His evidence for all of this consists of a huge quantity of Slater’s Facebook messages many of which are to and from Jason Ede, the longest-serving press officer in the Prime Minister’s office. The primary allegations regarding Ede are:
- He was involved in accessing the Labour Party’s computers in the lead-up to the 2011 election
- He tips Slater off when an OIA is about to be released to an opposition party or media outlet, telling Slater to request the OIA, which he is then provided with before the original requestor. Slater then publishes the information on his blog with a pro-National spin
- He is implicated in advising Slater to request classified SIS documents, which were then declassified and quickly released to Slater to embarrass Labour leader Phil Goff
- Ede advised Slater on the wording of OIA requests to conduct a smear campaign against MFAT staff protesting Murray McCully’s restructuring of their department.
The book also documents the close friendship between Slater and Justice Minister Judith Collins, alleging:
- Collins is the source of much of the material for Slater’s ‘tipline’, attacking Labour MPs and her enemies within the National Party.
- When she was Minister of Corrections Collins appears to have had a prisoner transferred at Slater’s request, because a friend of Slater’s didn’t want her daughter visiting her imprisoned ex-partner and Slater arranged to have the man transferred to a more remote prison.

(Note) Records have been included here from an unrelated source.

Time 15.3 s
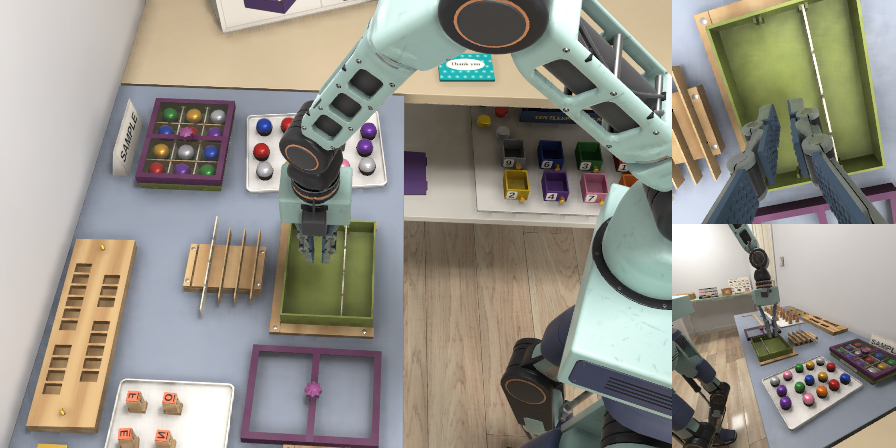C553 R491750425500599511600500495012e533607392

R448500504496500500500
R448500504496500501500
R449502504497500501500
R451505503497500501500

The prisoner later attempted suicide.
- Collins discusses the illegal leaking of police evidence with Slater and publication of the evidence on Slater’s blog (at the time she was Minister of Police)

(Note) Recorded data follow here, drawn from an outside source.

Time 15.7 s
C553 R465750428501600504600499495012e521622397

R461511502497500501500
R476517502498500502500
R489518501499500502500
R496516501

One of Slater’s primary collaborators is the political strategist Simon Lusk. Allegations:
- Lusk and Slater charge aspiring National politicians to help them win candidate selection in National safe-seats by running attack campaigns against their opponents. The book documents an extensive smear campaign in the Rodney electorate in 2011, in which Lusk and Slater successfully elected their client Mark Mitchell, who is now the MP for Rodney.
- Lusk and Slater, and Jordan Williams routinely game the iPredict site, spending small amounts of money to move the prices around and then blogging about the movements.
- Lusk was hired by Brash to help replace Rodney Hide as leader of the ACT Party. Lusk – evidently without Brash’s knowledge – found out from Jordan Williams that Rodney Hide had been sending ‘dodgy texts’ to a young woman. Slater published hints about this on his blog and Lusk proposed that they approach Hide quietly and ‘tell Hide that someone had the texts and will release them if he doesn’t resign by Friday’. Hide resigned.
Much of the material published by Slater under his name is actually written by Carrick Graham, a lobbyist for the tobacco industry. Allegations:
- Graham also comments extensively on WhaleOil, using pseudonyms, often under his own posts. His pseudo-anonymous comments are incredibly racist and misogynistic.
- Graham pays Slater about $6500 a month for publishing pro tobacco, pro alcohol PR, written by Graham but published under Slater’s byline.
- Many of the posts are vicious attacks against academics that publish scientific research that upsets Graham’s clients.
- Other noteworthy allegations:
Slater has a friend who is a former-prostitute, who asks around brothels to find out if his political enemies have been to them. Len Brown, John Boscowan, Labour MPs, the Herald’s editors and Duncan Garner are all named as people Slater has attempted to ‘dig dirt’ on in this manner to ‘apply pressure’.
Jordan Williams edits the Wikipedia pages of Labour MPs and writes smears about their sex lives
Content on David Farrar’s Kiwiblog is written by National’s communications staffers
That’s not even close to an exhaustive list. Just the things that jumped out at me.